Compensation of Directors

On July 30, 2003 the Company changed from a stock/option based
compensation plan to a cash based compensation plan. Directors are entitled to
receive $7,500 on being appointed and $7,500 as an annual retainer upon the
anniversary of their appointment. Each director is entitled to a payment of
$1,000 for each board or committee meeting he attends; the chairperson of a
committee will receive $2,000 per meeting.

Employment Agreements and Consulting Agreements

Effective July 1, 2001, Barington Capital Group, L.P. has made
available to the Company the services of a Barington employee to serve as the
chief financial officer and secretary of the Company, and began providing the
Company with the assistance of certain other Barington employees and the use of
office space and administrative services provided by Barington. In consideration
of the foregoing, the Company pays Barington a $5,000 monthly fee. Effective May
1, 2002, the Board of Directors approved an increase of the fee to Barington to
$23,500 per month later reduced to $21,500. This increase recognizes the salary
and benefits cost of the two Barington employees who devote 80% and 70% of their
time to the Company. It includes the provision for occupancy, computer,
telephone, fax, Internet access, office supplies and stationary and printing
expenses. In addition, the Company pays $5,000 per month, each, to Mr.
Mitarotonda and Mr. Holtzman for services performed in their capacity as
President and Chairman of the Board, respectively.

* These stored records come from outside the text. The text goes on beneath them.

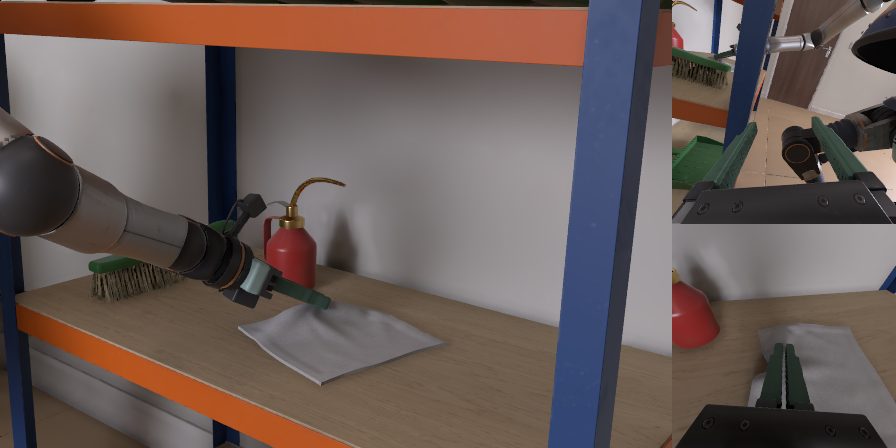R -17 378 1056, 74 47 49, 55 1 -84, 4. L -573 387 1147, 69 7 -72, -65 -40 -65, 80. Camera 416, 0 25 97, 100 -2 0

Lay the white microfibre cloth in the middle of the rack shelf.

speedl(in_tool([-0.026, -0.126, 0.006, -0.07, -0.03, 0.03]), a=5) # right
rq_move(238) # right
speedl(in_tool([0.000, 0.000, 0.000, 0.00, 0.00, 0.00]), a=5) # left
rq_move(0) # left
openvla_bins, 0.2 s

Compensation Committee Interlocks and Insider Participation.

On July 30, 2003, the Company created a new Compensation Committee
comprised of Jesse Choper as chairman and William Fox and Joseph Wright as
members. Prior to that time the Board of Directors had undertaken to review the
performance of the Company's management and recommend and approve the
compensation of and the issuance of stock options to executive officers and
employees under the Company's stock option plan.

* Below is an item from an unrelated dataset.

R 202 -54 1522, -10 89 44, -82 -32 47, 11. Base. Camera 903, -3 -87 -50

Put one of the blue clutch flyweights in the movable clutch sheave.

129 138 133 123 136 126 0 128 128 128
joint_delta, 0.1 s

Report of the Compensation Committee of the Board of Directors.

General Compensation Policy. The fundamental policy of the Board is to
provide the Company's executive officers with competitive compensation
opportunities based upon their contribution to the Company's development and
financial success and their personal performance. The compensation package for
each executive officer is comprised of three elements: (i) base salary, (ii)
bonus and (iii) equity incentive awards.

-31-


Base Salary. The Board strives to offer salaries to its executive
officers, which are competitive with salaries offered by companies of similar
size and capitalization in the Company's industry. Base salaries are reviewed on
an annual basis and are subject to adjustment based upon the individual's
contribution to the Company and changes in salary levels offered by comparable
companies. Executive officers' salaries are determined by the Chief Executive
Officer, based on information from various sources, and approved by the Board of
Directors.

Bonuses. The amount of awards granted to the executive officers are
contingent upon the Company achieving certain performance goals established by
the Board of Directors. For executive officers, awards are also contingent on
the achievement of individual performance objectives. Target and minimum amounts
of bonuses for each executive officer are set annually by the Board of Directors
and are specifically weighted for identified financial, management, strategic
and operational goals.

Equity Incentives. The Board of Directors believes that employee equity
ownership is highly motivating, provides a major incentive to employees to build
stockholder value and serves to align the interests of employees with the
interests of the Company's stockholders. In determining the amount of equity
compensation to be awarded to executive officers in any fiscal year, the Board
considers the position of the officer, the current stock ownership of the
officer, the number of shares which continue to be subject to vesting under
outstanding options and the expected future contribution of the officer to the
Company's performance, giving primary weight to the officer's position and his
expected future contributions. In addition, the Board of Directors compares the
stock ownership and options held by each officer with the other officer's equity
positions and each officer's experience and value to the Company.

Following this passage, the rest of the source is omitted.